One way to track these down is running FREQUENCIES and sorting the table descendingly by value (syntax below, step 1); we'll now see these unlikely values at the top of the frequencies table. This shows that income_2011 contains 99999997 which we'll specify as a user missing value.

We'll also hide the decimals of the values in both variables (step 3). This somewhat suppresses excessive decimal places in output tables. Note that a nice tool for doing so after running tables is available from Set Decimals for Output Tables Tool.

## SPSS Find and Set Missing Values Syntax

***1. Income_2011 has extreme values. Check out which.**

frequencies income_2011

/format dvalue.

***2. Specify 99999997 as user missing.**

missing values income_2011(99999997).

***3. Hide dollar cents for more space on x axis.**

formats income_2010 income_2011(dollar9).

***4. Quick check.**

frequencies income_2010 income_2011

/format notable

/histogram.

## SPSS DESCRIPTIVES Table

A univariate DESCRIPTIVES table doesn't say anything about the association between two metric variables. However, as it's commonly included in reports, we'll run one too.

Optionally, styling can be applied by using an **SPSS table template** (.stt file). Like so, we'll hide its title.“Valid N (listwise)” can't be hidden with a table template but we used a Python script for doing so. Our final result is shown in the next screenshot.

***Standard descriptive statistics table.**

descriptives income_2010 income_2011.

## Creating SPSS Scatterplots

A great way for visualizing the association -if any- between metric variables is running a scatterplot.
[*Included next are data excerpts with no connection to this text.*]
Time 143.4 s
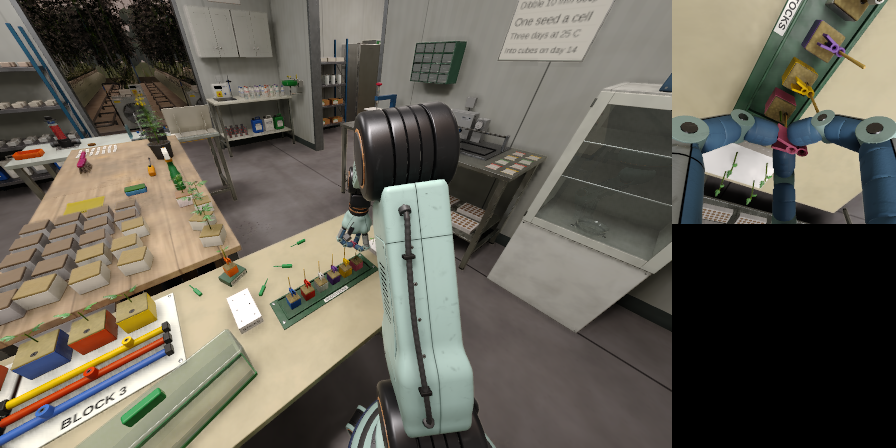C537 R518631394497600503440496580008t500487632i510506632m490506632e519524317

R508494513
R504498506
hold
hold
The screenshots below show how to do so.

For creating multiple scatterplots, copy-paste the syntax a couple of times and replace the variable names. For creating *many* scatterplots, have Python loop over the variable names and run the syntax for you.

## SPSS Scatterplot Syntax

Note: the graph resulting from running the syntax can be styled by applying an **SPSS chart template** (.sgt file). The screenshot below shows our final result after doing so.
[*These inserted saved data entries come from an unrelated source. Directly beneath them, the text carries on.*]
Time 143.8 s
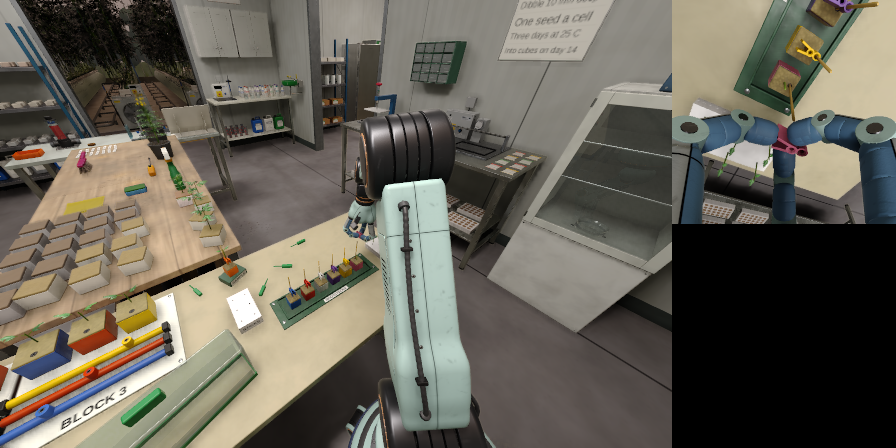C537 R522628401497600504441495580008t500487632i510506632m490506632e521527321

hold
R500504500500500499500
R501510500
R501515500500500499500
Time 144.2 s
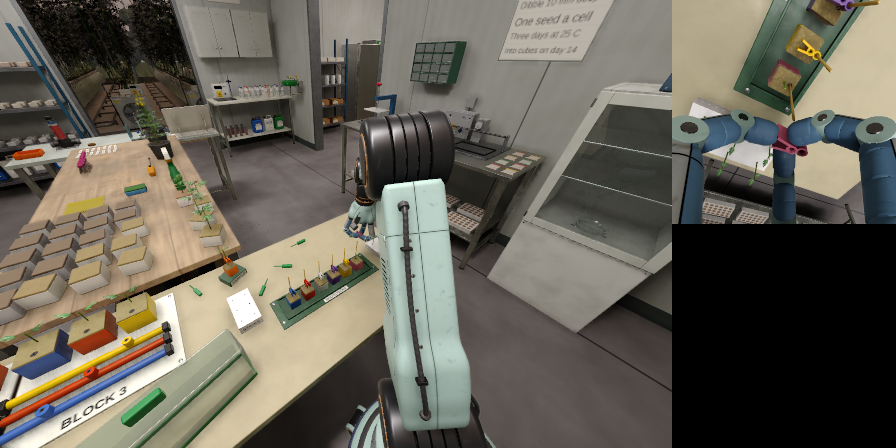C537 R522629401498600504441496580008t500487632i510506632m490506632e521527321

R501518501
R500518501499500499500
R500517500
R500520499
***Create scatterplot with income_2010 (x axis) and income_2011 (y axis).**

GRAPH

/SCATTERPLOT(BIVAR)=income_2010 WITH income_2011

/TITLE='All Respondents (n = 39)'.

## SPSS Scatterplot Example

**Conclusion**: income_2010 is very strongly related to income_2011. This relation is roughly linear.Honestly, the relation didn't look entirely linear to us. However, a quick CURVEFIT showed us that alternative models deviate from a linear relation to a negligible extent only. That is, the relation turned out to be much more linear than it seemed at first glance.

## SPSS CORRELATIONS Table

We already saw from our scatterplot that our two variables are strongly related in a linear fashion. It can be quantified by calculating a **Pearson correlation** by running CORRELATIONS.
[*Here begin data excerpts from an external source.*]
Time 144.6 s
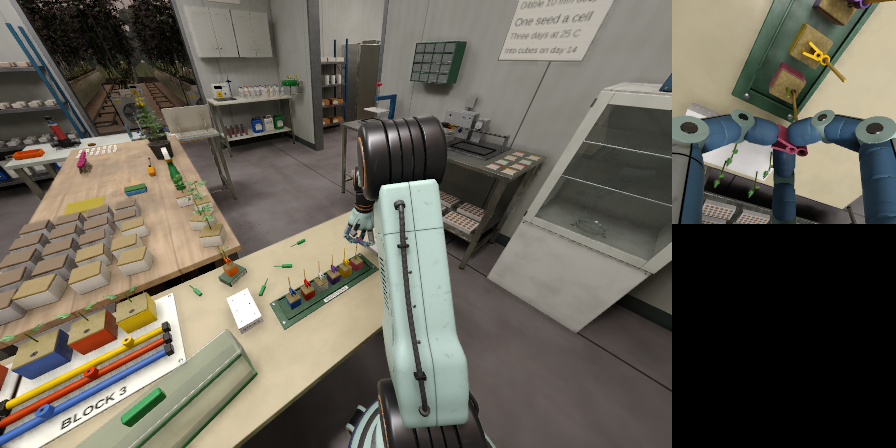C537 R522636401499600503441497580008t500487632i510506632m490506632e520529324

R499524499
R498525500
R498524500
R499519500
The resulting table always contains p-values but these are nonsensical if their statistical assumptions haven't been met. We'll therefore hide them with a simple tool available from SPSS Correlations in APA Format.

***Correlation and N between income_2010 and income_2011.**

correlations income_2010 with income_2011.

**Conclusion**: the correlation of .904 confirms that there is a very strong linear relation between income_2010 and income_2011 indeed.